Running Agents

June 11, 2026 · View on GitHub

Execution modes, local limits, and scaling.

Three ways to run

Single agent — run one agent for a focused task. The agent gets its context cascade, executes autonomously, and writes results to GitHub and memory. This is the building block.

squads run research/analyst
squads run intelligence --task "Scan competitor pricing changes"

Squad conversation — run an entire squad as a coordinated team. The lead briefs first, workers execute in parallel, the lead reviews outputs, and the cycle repeats until the team converges on a result. This is where multi-agent synergy happens.

squads run research --parallel

Autonomous dispatch — let Squads decide what to run, when, and in what order. Autopilot reads priorities and feedback, respects phase ordering, and manages budget constraints. This is the hands-off mode for continuous operations.
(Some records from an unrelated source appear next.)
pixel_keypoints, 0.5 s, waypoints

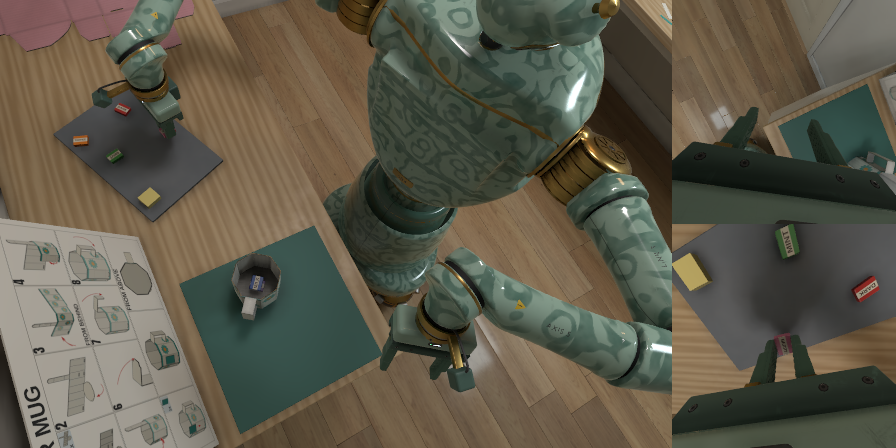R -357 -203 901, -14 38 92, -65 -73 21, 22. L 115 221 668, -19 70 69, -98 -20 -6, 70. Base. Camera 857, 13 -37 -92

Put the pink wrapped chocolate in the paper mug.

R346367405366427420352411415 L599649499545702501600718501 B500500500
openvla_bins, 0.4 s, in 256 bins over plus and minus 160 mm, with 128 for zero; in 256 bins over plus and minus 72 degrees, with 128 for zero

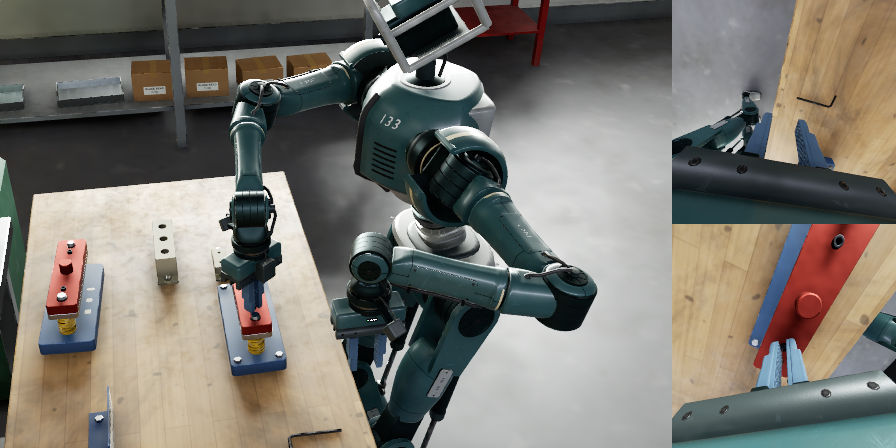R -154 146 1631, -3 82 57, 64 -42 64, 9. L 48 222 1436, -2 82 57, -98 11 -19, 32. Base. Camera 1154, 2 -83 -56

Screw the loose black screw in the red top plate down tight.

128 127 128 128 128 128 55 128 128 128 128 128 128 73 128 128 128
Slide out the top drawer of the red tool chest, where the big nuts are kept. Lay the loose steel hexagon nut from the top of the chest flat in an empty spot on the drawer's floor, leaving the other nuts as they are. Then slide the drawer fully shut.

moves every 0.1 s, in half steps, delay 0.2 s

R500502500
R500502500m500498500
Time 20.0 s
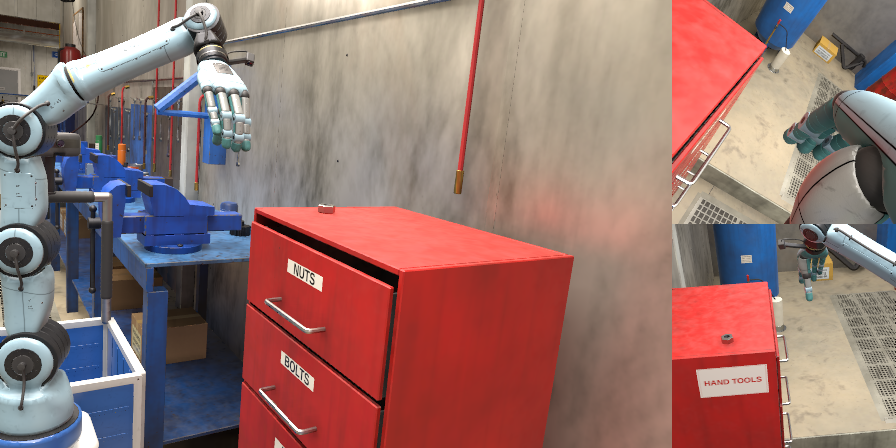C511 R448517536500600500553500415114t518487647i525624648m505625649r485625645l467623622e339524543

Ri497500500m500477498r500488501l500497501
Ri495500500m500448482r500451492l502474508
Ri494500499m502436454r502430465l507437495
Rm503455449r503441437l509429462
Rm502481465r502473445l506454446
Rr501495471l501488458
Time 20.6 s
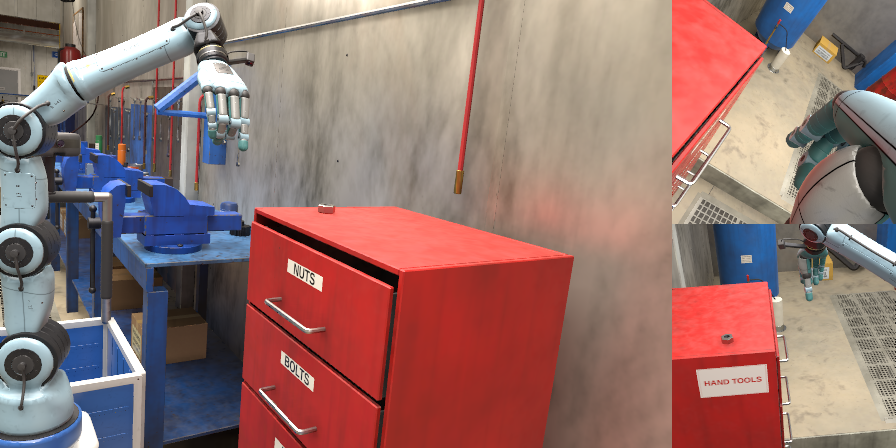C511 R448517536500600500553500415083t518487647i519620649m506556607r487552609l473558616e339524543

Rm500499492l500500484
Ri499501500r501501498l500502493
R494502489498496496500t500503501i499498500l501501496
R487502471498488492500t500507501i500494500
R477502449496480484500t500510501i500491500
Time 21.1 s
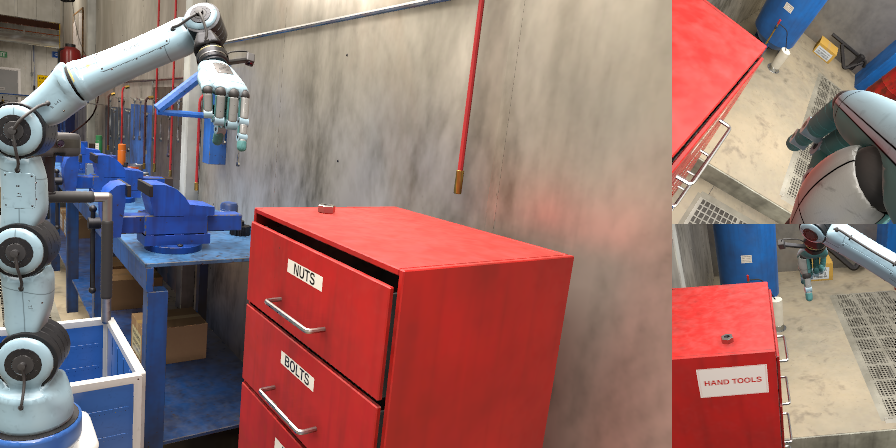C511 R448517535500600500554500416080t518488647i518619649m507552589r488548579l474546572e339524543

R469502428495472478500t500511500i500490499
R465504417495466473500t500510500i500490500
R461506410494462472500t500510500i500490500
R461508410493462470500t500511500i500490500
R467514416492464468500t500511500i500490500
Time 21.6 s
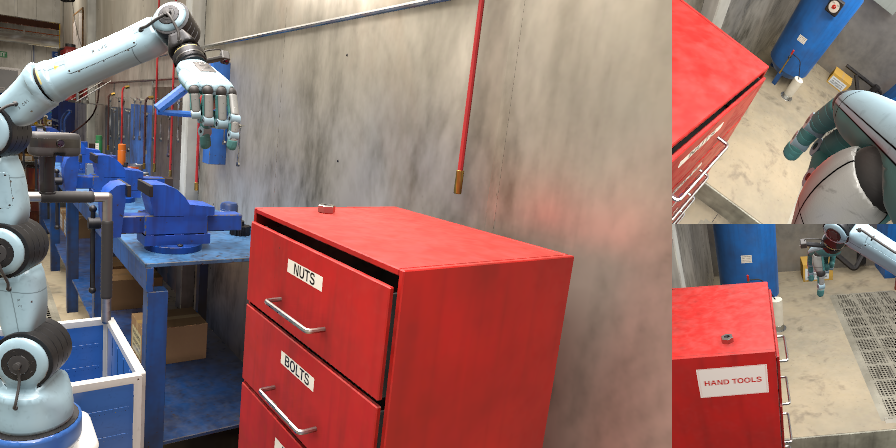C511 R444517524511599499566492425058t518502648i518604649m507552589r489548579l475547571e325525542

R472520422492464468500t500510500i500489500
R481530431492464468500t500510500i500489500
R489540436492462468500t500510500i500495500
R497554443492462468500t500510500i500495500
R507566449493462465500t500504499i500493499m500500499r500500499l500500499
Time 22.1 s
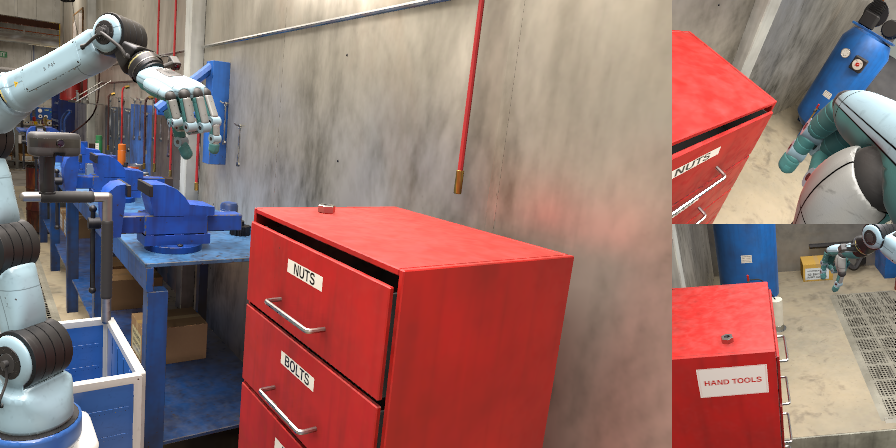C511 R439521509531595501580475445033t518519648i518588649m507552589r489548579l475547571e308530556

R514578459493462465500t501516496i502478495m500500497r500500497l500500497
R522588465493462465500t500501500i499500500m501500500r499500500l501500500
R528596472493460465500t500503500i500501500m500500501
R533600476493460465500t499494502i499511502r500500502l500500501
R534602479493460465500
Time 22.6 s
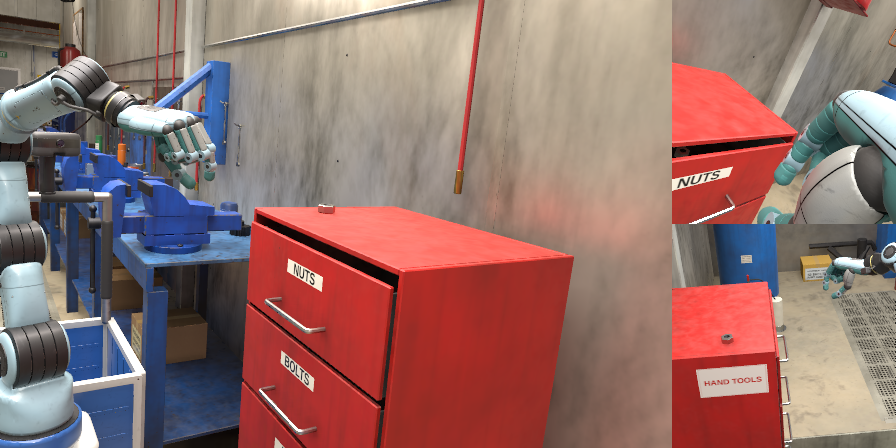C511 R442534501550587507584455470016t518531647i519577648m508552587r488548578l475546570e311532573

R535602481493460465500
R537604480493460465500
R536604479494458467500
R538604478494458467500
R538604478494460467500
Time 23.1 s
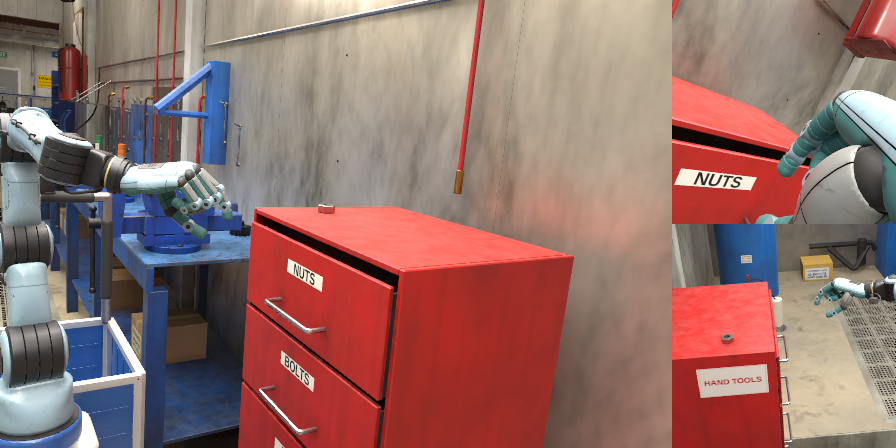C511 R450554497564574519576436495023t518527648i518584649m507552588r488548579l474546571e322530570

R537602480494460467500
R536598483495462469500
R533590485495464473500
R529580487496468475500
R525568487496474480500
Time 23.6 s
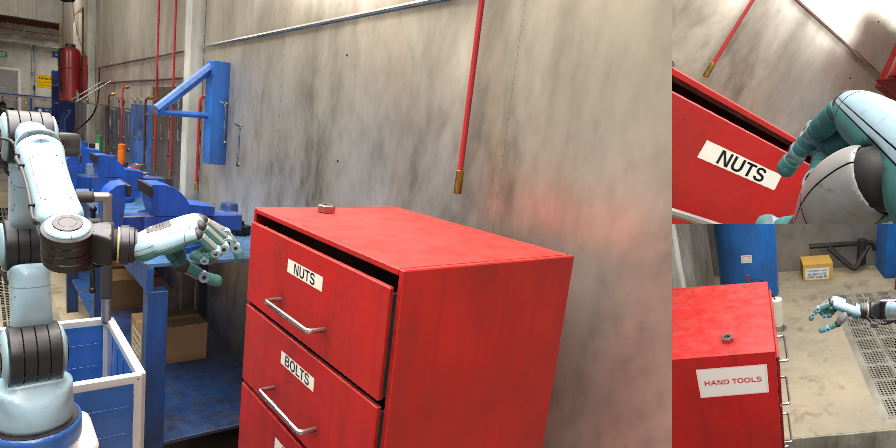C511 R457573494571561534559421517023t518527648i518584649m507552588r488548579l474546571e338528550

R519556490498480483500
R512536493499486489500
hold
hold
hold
squads autopilot --interval 30 --budget 50

Local execution

Squads runs locally by default — your machine, your API keys, your control. There's no cloud dependency for core functionality. Each agent execution spawns a CLI process (claude, gemini, etc.) that runs until completion. Your data never leaves your machine unless the agent explicitly pushes to GitHub or another service you've configured.

Local limits

Parallel squadsMachine
2–38 GB RAM, 4 cores (laptop)
4–616 GB RAM, 8 cores (workstation)
8–1232 GB+ RAM, 10+ cores (M-series Mac / desktop)

Actual capacity depends on your CPU, memory, and which providers you use. squads autopilot --max-parallel 3 controls concurrent executions. Monitor with squads sessions.

Cloud scaling

Local execution works well for individuals and small teams, but it has natural limits — your machine needs to stay running, parallel execution is bounded by hardware, and there's no shared visibility across team members. When you're ready to scale autonomous operations across teams, cloud execution runs the same agents, same memory, same commands — but on managed infrastructure instead of your laptop.